Based on the affidavit of its president and chief executive officer, the hospital made a convincing showing that genuine issues of fact were lacking. See C.R.C.P. 56(c); Ginter v. Palmer Co., 196 Colo. 203, 585 P.2d 583 (1978). Thereupon, C.R.C.P. 56(e) required that the Bradens adequately demonstrate by relevant and specific facts that a real controversy exists. Hadley v. Moffat County School District RE-1, 641 P.2d 284 (Colo.App. 1981). We conclude they have failed to meet their burden of demonstrating that a real controversy exists.

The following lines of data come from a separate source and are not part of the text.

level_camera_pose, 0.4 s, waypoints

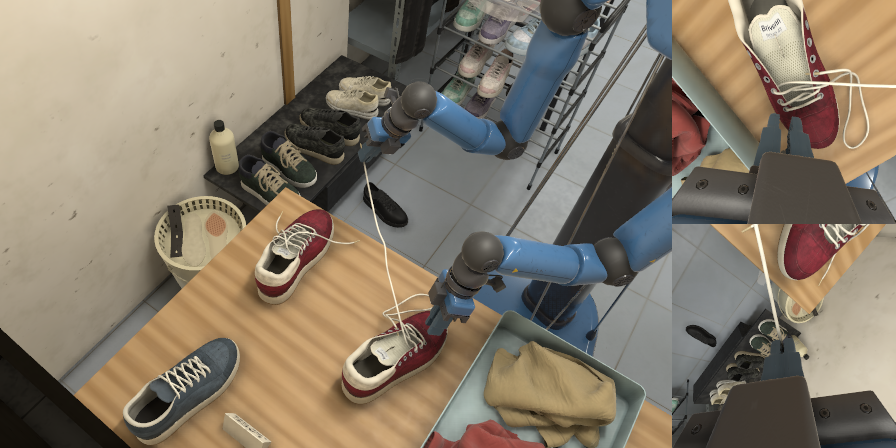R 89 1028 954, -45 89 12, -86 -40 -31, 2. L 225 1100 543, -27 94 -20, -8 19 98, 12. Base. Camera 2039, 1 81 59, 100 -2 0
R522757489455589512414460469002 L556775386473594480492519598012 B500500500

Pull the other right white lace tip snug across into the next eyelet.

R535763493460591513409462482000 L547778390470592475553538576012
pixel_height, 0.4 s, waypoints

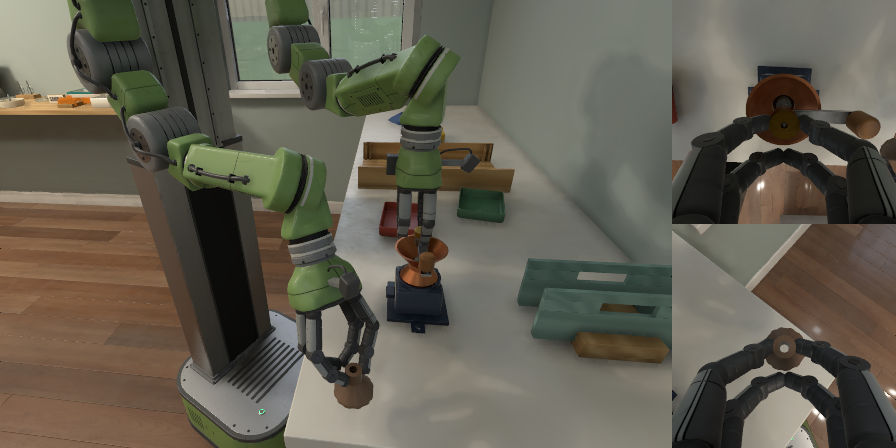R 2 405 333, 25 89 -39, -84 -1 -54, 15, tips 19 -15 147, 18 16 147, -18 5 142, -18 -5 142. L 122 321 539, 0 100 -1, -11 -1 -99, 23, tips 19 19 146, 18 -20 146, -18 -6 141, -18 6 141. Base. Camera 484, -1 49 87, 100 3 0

The Bradens' statistics do not, in themselves, indicate a proclivity on the part of Dr. Graul to perform unnecessary amputations, because multiple surgeries do not support a reasonable inference that any one procedure, including the procedure in this case, was unnecessary or negligently performed. These statistics do not support the Bradens' contention that the hospital knew or should have known of any alleged misconduct.
Similarly, although the hospital's by-laws show a rather elaborate administrative structure of supervision and monitoring to ensure quality health care, they do not support the Bradens' contention that the hospital knew or should have known of any mistreatments. Likewise unsupportive are the remainder of materials submitted by the Bradens since none of those materials provide any information of or support for the allegations of specific harm contained in the Bradens' complaint.
Finally, we find inapplicable Bradens' argument of constructive knowledge or of direct chain of command leading to negligence of the hospital. A hospital has certain inherent responsibilities regarding the quality of medical care furnished to its patients, and to meet this standard of responsibility, the hospital has a duty to supervise the competence of its staff. Fridena v. Evans, 622 P.2d 463 (Arizona 1981). However, there is no evidence presented by the Bradens here indicating any negligent supervision.
Under these circumstance, the summary judgment was properly granted. C.R.C.P. 56; Hadley, supra.
The judgment is affirmed.
JUDGE KELLY and JUDGE BABCOCK concur.